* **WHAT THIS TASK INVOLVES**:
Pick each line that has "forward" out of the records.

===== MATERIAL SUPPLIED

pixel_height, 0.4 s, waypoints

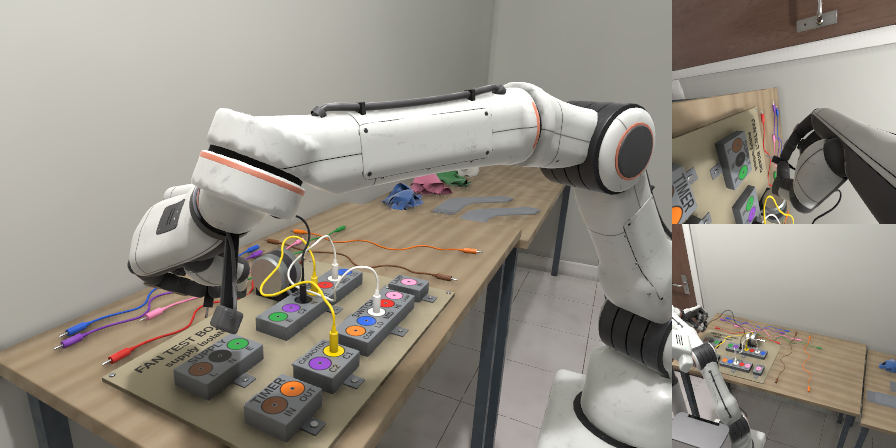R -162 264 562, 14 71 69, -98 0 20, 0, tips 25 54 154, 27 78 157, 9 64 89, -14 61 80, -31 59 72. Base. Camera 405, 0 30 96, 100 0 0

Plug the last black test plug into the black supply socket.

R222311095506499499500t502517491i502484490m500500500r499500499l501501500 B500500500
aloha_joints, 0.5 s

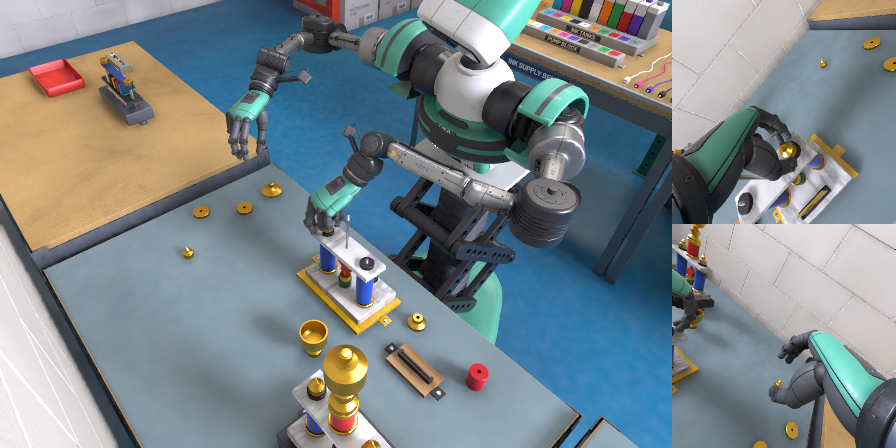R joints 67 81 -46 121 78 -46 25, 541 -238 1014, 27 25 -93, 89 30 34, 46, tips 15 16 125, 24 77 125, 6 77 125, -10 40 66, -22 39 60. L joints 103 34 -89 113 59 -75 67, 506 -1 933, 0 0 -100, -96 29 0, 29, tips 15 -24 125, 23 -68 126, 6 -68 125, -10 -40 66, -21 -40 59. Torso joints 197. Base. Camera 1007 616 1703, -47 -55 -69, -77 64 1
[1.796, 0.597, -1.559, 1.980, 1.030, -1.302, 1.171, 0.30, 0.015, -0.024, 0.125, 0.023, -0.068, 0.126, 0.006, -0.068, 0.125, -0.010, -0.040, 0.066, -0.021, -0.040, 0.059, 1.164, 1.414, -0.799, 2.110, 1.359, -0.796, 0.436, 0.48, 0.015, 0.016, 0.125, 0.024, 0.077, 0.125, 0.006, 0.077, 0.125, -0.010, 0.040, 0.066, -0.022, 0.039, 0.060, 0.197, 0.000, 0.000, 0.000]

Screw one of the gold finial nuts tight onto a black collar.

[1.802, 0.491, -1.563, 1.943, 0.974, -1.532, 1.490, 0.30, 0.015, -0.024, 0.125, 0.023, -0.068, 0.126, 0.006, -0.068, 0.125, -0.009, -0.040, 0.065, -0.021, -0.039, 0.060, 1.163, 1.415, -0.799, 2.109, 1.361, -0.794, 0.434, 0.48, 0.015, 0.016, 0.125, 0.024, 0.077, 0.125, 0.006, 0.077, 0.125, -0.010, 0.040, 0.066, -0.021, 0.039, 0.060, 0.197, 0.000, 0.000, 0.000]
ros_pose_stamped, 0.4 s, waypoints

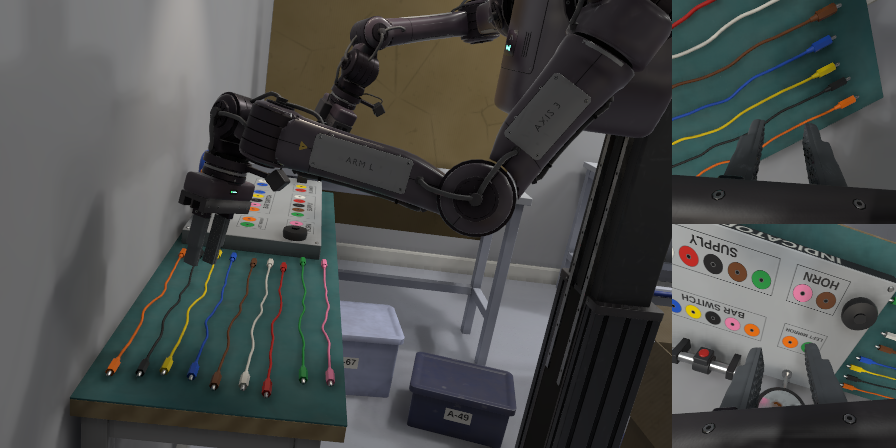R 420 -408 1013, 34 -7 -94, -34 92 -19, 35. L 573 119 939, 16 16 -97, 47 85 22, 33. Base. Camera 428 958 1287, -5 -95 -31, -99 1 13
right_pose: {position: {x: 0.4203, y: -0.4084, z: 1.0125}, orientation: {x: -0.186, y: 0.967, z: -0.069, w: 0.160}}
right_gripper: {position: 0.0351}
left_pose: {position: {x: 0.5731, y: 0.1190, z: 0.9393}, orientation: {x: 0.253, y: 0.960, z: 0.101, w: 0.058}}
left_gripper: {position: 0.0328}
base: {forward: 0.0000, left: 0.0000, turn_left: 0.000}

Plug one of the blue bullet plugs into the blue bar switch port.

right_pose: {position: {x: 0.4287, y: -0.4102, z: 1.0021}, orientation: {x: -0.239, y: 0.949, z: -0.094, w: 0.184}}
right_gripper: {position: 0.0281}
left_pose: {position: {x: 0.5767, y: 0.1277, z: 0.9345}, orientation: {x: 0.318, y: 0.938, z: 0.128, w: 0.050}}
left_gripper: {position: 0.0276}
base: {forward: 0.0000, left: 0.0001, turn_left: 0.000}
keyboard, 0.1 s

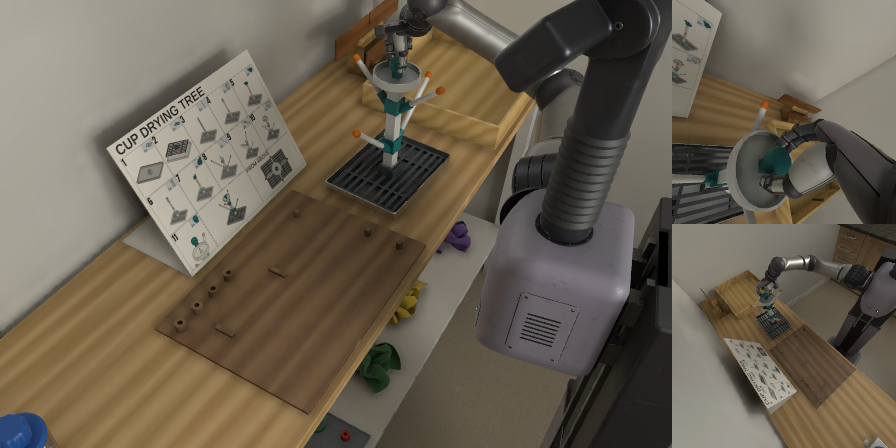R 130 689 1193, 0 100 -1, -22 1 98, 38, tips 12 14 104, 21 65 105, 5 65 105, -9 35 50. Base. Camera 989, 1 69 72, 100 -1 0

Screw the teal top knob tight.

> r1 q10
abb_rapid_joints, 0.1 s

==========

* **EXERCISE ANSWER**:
base: {forward: 0.0000, left: 0.0000, turn_left: 0.000}
base: {forward: 0.0000, left: 0.0001, turn_left: 0.000}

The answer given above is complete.